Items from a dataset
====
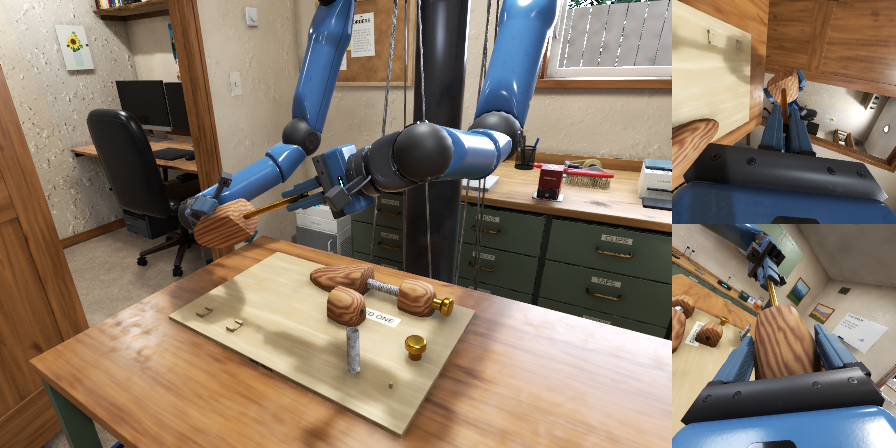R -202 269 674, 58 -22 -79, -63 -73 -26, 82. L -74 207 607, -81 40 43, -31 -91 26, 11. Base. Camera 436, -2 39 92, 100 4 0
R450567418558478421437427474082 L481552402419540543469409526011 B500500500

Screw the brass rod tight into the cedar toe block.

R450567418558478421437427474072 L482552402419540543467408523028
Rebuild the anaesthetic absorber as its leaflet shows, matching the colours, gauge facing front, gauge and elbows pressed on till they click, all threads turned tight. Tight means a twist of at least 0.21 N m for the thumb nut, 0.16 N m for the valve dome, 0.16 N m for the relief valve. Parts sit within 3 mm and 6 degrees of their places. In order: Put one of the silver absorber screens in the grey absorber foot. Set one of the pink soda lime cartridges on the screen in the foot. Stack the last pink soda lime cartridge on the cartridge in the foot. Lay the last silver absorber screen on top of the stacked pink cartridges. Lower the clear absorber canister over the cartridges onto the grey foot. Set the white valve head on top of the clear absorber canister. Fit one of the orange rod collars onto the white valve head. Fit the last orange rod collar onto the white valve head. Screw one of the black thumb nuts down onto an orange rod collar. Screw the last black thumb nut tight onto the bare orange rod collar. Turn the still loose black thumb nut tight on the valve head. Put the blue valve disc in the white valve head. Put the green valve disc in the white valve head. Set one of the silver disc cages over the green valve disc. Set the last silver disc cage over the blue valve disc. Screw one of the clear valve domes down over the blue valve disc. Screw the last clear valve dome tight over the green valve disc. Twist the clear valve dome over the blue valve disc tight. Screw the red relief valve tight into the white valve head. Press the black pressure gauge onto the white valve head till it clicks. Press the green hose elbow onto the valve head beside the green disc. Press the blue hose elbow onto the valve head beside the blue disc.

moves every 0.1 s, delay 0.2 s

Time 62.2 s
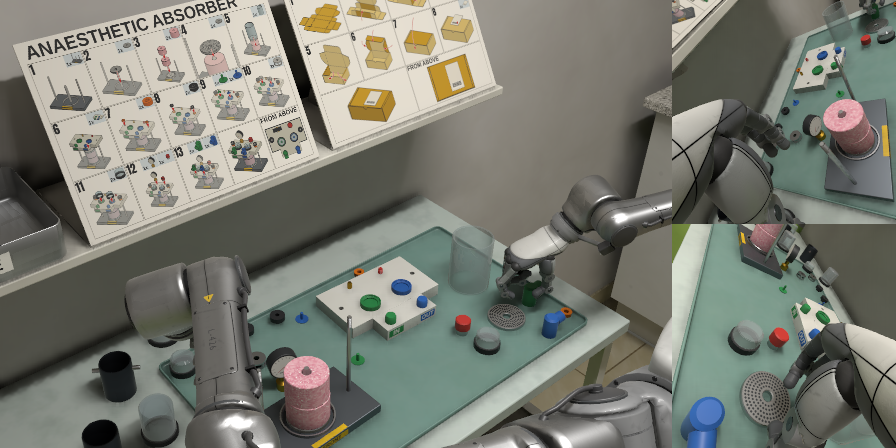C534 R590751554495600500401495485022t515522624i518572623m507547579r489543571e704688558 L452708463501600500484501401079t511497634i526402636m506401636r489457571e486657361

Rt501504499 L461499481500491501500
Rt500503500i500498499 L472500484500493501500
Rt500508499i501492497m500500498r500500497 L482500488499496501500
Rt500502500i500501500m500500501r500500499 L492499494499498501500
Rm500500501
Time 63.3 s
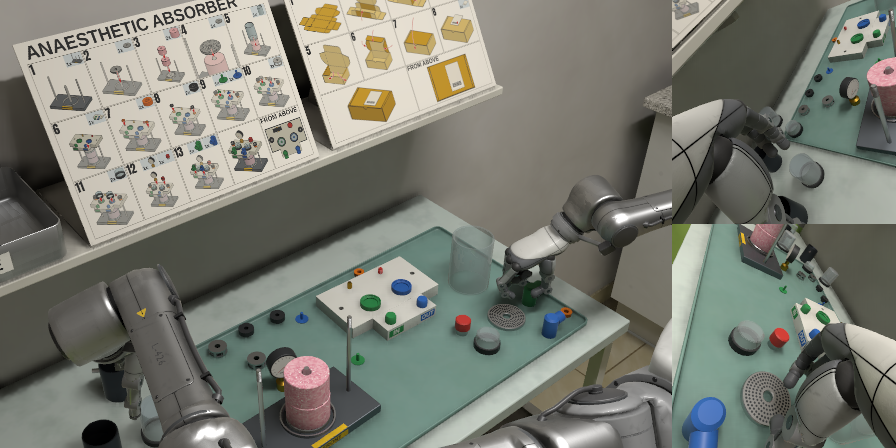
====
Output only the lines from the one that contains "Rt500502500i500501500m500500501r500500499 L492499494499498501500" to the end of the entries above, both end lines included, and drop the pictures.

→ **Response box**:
Rt500502500i500501500m500500501r500500499 L492499494499498501500
Rm500500501
Time 63.3 s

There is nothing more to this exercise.